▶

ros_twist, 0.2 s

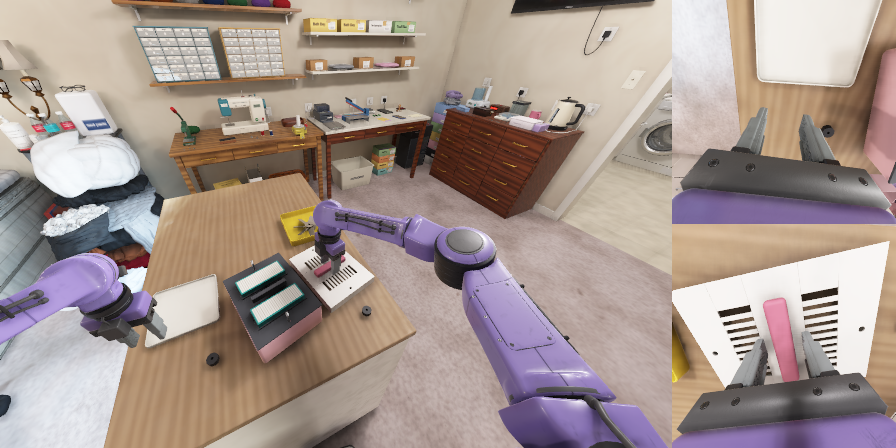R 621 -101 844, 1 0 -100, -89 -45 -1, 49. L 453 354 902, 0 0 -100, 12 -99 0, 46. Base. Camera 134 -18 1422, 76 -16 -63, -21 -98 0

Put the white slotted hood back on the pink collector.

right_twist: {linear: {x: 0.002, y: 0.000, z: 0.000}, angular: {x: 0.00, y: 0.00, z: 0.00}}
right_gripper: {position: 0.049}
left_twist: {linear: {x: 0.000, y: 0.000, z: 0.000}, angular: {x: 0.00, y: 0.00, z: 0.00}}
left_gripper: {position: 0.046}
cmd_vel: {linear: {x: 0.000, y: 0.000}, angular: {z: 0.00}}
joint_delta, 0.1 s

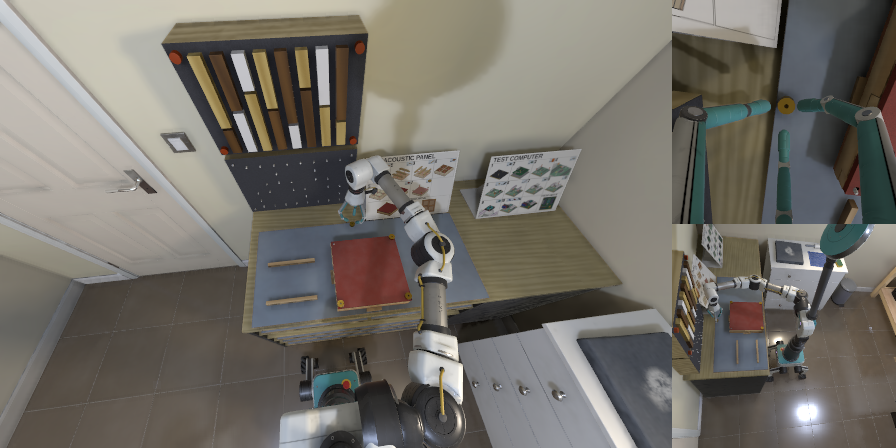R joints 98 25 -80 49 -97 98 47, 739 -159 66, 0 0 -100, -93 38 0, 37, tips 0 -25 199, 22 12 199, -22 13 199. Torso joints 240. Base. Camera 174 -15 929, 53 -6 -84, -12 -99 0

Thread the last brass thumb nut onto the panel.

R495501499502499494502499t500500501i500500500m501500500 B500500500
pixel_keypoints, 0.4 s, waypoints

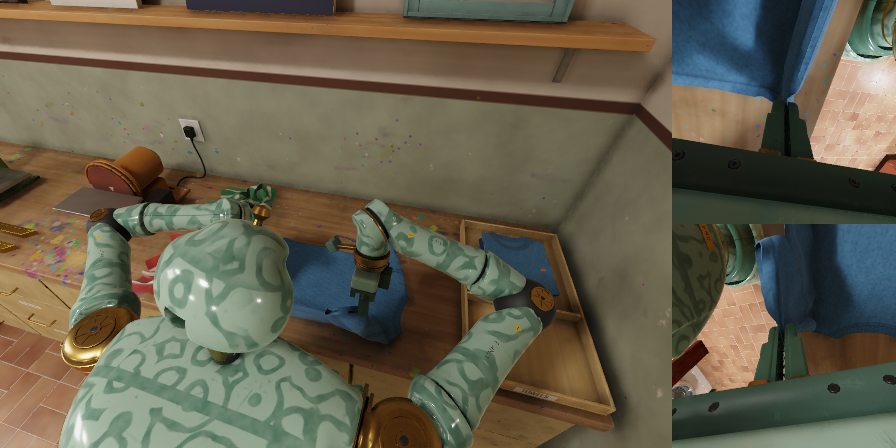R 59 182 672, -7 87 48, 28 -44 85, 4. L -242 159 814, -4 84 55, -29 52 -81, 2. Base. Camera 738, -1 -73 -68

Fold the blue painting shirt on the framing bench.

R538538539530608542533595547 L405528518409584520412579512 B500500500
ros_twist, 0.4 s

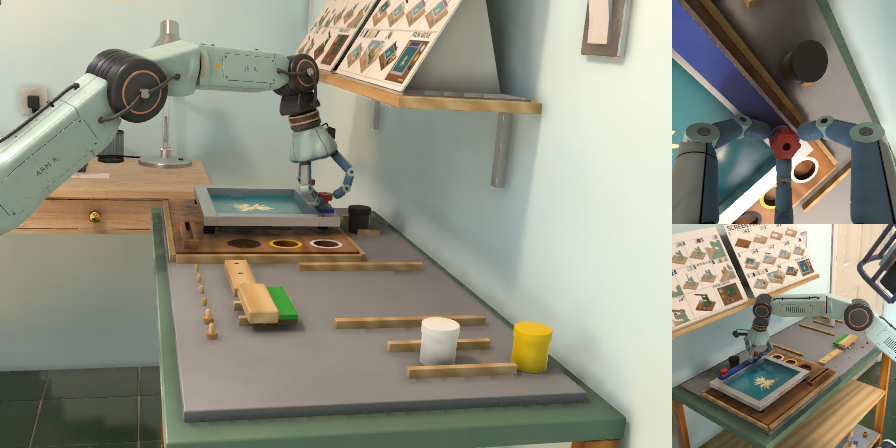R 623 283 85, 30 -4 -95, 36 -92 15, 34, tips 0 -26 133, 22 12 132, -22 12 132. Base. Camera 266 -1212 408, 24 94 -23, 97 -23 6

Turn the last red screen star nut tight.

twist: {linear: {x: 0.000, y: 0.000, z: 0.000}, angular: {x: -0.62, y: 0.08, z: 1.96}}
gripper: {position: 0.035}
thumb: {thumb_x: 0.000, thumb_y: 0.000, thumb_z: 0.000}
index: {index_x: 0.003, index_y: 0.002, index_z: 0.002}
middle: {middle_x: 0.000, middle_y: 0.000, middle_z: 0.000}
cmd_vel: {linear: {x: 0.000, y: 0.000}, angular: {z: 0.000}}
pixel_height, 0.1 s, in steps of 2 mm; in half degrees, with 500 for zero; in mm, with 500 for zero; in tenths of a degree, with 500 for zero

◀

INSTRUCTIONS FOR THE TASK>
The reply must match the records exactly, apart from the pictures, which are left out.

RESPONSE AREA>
ros_twist, 0.2 s

R 621 -101 844, 1 0 -100, -89 -45 -1, 49. L 453 354 902, 0 0 -100, 12 -99 0, 46. Base. Camera 134 -18 1422, 76 -16 -63, -21 -98 0

Put the white slotted hood back on the pink collector.

right_twist: {linear: {x: 0.002, y: 0.000, z: 0.000}, angular: {x: 0.00, y: 0.00, z: 0.00}}
right_gripper: {position: 0.049}
left_twist: {linear: {x: 0.000, y: 0.000, z: 0.000}, angular: {x: 0.00, y: 0.00, z: 0.00}}
left_gripper: {position: 0.046}
cmd_vel: {linear: {x: 0.000, y: 0.000}, angular: {z: 0.00}}
joint_delta, 0.1 s

R joints 98 25 -80 49 -97 98 47, 739 -159 66, 0 0 -100, -93 38 0, 37, tips 0 -25 199, 22 12 199, -22 13 199. Torso joints 240. Base. Camera 174 -15 929, 53 -6 -84, -12 -99 0

Thread the last brass thumb nut onto the panel.

R495501499502499494502499t500500501i500500500m501500500 B500500500
pixel_keypoints, 0.4 s, waypoints

R 59 182 672, -7 87 48, 28 -44 85, 4. L -242 159 814, -4 84 55, -29 52 -81, 2. Base. Camera 738, -1 -73 -68

Fold the blue painting shirt on the framing bench.

R538538539530608542533595547 L405528518409584520412579512 B500500500
ros_twist, 0.4 s

R 623 283 85, 30 -4 -95, 36 -92 15, 34, tips 0 -26 133, 22 12 132, -22 12 132. Base. Camera 266 -1212 408, 24 94 -23, 97 -23 6

Turn the last red screen star nut tight.

twist: {linear: {x: 0.000, y: 0.000, z: 0.000}, angular: {x: -0.62, y: 0.08, z: 1.96}}
gripper: {position: 0.035}
thumb: {thumb_x: 0.000, thumb_y: 0.000, thumb_z: 0.000}
index: {index_x: 0.003, index_y: 0.002, index_z: 0.002}
middle: {middle_x: 0.000, middle_y: 0.000, middle_z: 0.000}
cmd_vel: {linear: {x: 0.000, y: 0.000}, angular: {z: 0.000}}
pixel_height, 0.1 s, in steps of 2 mm; in half degrees, with 500 for zero; in mm, with 500 for zero; in tenths of a degree, with 500 for zero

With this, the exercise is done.